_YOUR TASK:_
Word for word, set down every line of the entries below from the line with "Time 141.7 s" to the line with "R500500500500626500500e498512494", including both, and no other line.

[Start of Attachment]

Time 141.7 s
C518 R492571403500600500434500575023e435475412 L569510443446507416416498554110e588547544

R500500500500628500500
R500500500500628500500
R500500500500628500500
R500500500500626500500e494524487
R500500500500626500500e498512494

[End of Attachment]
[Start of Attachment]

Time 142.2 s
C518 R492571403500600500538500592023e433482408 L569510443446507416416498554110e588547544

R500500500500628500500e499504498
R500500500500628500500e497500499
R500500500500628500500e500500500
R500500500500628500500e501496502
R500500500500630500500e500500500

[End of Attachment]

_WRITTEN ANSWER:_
Time 141.7 s
C518 R492571403500600500434500575023e435475412 L569510443446507416416498554110e588547544

R500500500500628500500
R500500500500628500500
R500500500500628500500
R500500500500626500500e494524487
R500500500500626500500e498512494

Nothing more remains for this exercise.